STORAGE DRS DATASTORE CLUSTER DEFAULT AFFINITY RULE

In vSphere 5.1 you can configure the default (anti) affinity rule of the datastore cluster via the user interface. Please note that this feature is only available via the web client. The vSphere client does not contain this option. By default the Storage DRS applies an intra-VM vmdk affinity rule, forcing Storage DRS to place all the files and vmdk files of a virtual machine on a single datastore. By deselecting the option “Keep VMDKs together by default” the opposite becomes true and an Intra-VM anti-affinity rule is applied. This forces Storage DRS to place the VM files and each VDMK file on a separate datastore. Please read the article: “Impact of intra-vm affinity rules on storage DRS” to understand the impact of both types of rules on load balancing.

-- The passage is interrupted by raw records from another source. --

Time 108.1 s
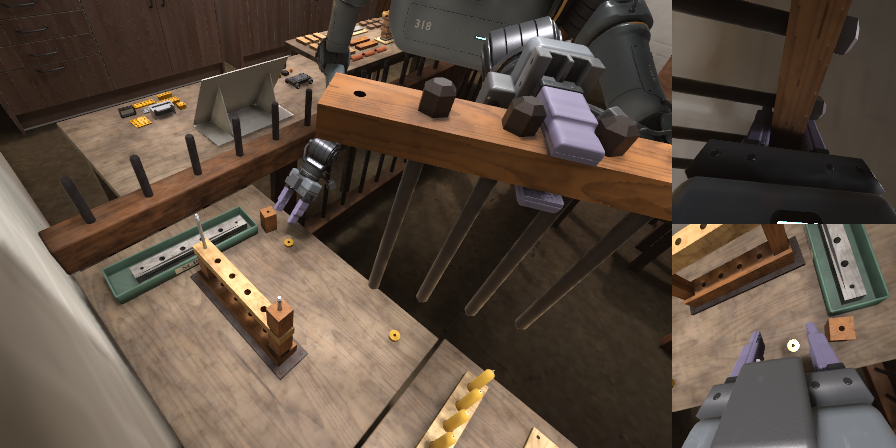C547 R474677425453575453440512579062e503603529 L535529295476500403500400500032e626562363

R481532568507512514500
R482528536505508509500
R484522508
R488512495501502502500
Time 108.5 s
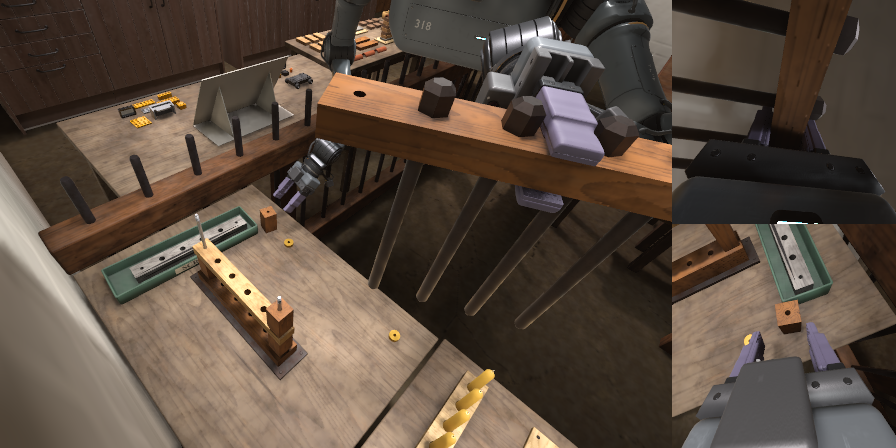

VSPHERE 5.1 STORAGE VMOTION PARALLEL DISK MIGRATIONS

Where previous versions of vSphere copied disks serially, vSphere 5.1 allows up to 4 parallel disk copies per Storage vMotion operation When you migrate a virtual machine with five VMDK files, Storage vMotion copies of the first four disks in parallel, then starts the next disk copy as soon as one of the first four finishes. To reduce performance impact on other virtual machines sharing the datastores, parallel disk copies only apply to disk copies between distinct datastores. This means that if a virtual machine has multiple VMDK files on Datastore1 and Datastore2, parallel disk copies will only happen if destination datastores are Datastore3 and Datastore4. Let’s use an example to clarify the process. Virtual machine VM1 has four vmdk files. VMDK1 and VMDK2 are on Datastore1, VMDK3 and VMDK4 are on Datastore2. The VMDK files are moved from Datastore1 to Datastore4 and from Datastore2 to Datastore3. VMDK1 and VMDK3 are migrated in parallel, while VMDK2 and VMDK4 are queued. The migration process of VMDK2 is started the moment the migration of VMDK1 is complete, similar for VMDK4 as it will be started when the migration of VMDK3 is complete. A fan out disk copy, in other words copying two VMDK files on datastore A to datastores B and C, will not have parallel disk copies. The common use case of parallel disk copies is the migration of a virtual machine configured with an anti-affinity rule inside a datastore cluster.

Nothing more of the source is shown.